Pakeha paratecta
- Conservation status: Not Threatened (NZ TCS)

Scientific classification
- Kingdom: Animalia
- Phylum: Arthropoda
- Subphylum: Chelicerata
- Class: Arachnida
- Order: Araneae
- Infraorder: Araneomorphae
- Family: Cycloctenidae
- Genus: Pakeha
- Species: P. paratecta
- Binomial name: Pakeha paratecta Forster & Wilton, 1973

= Pakeha paratecta =

- Authority: Forster & Wilton, 1973
- Conservation status: NT

Species of spider

Pakeha paratecta is a species of Cycloctenidae spider that is endemic to New Zealand.

==Taxonomy==
This species was described in 1973 by Ray Forster and Cecil Wilton from female specimens.

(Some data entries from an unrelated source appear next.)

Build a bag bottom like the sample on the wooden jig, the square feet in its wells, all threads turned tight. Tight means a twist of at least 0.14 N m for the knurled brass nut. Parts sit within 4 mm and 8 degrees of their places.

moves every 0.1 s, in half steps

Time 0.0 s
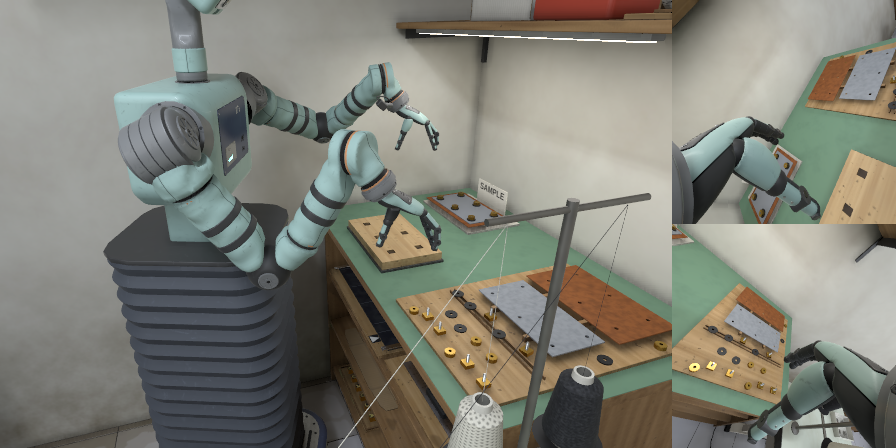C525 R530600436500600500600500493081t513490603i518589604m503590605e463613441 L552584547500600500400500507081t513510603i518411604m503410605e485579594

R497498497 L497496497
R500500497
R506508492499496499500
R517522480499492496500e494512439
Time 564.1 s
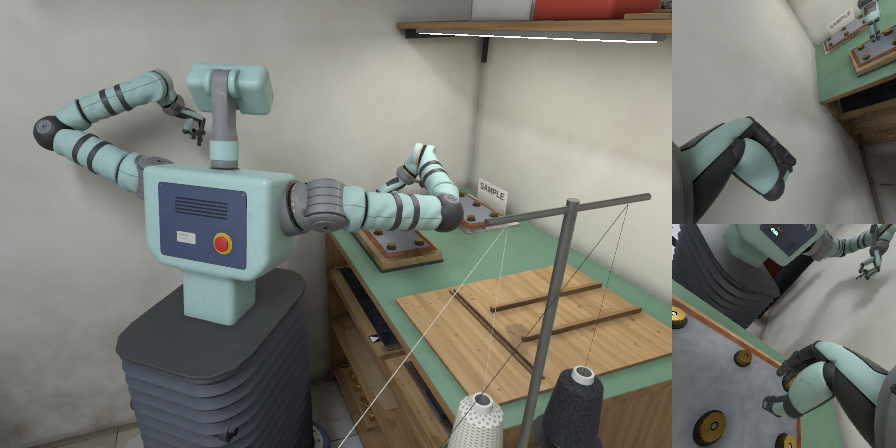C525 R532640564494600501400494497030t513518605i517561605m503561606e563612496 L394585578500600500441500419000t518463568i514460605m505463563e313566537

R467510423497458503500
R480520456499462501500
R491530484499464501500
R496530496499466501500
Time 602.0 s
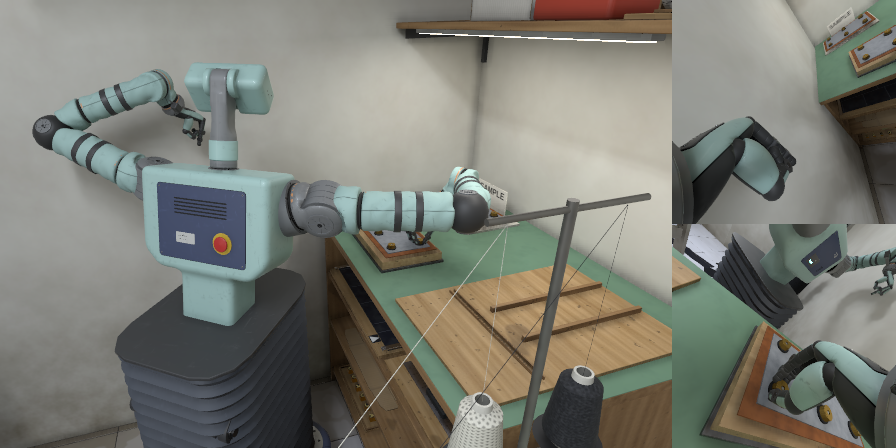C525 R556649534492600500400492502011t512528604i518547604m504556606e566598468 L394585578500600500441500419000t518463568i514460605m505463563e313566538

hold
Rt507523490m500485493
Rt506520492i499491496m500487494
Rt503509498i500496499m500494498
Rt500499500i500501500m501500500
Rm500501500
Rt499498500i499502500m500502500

The holotype is stored in Otago Museum.

==Description==
The female is recorded at 3mm in length. The cephalothorax and legs are coloured reddish brown. The abdomen has a reticulate blackish brown colour with a chevron pattern dorsally.

==Distribution==
This species is only known from Southland and Stewart Island, New Zealand.

==Conservation status==
Under the New Zealand Threat Classification System, this species is listed as "Not Threatened".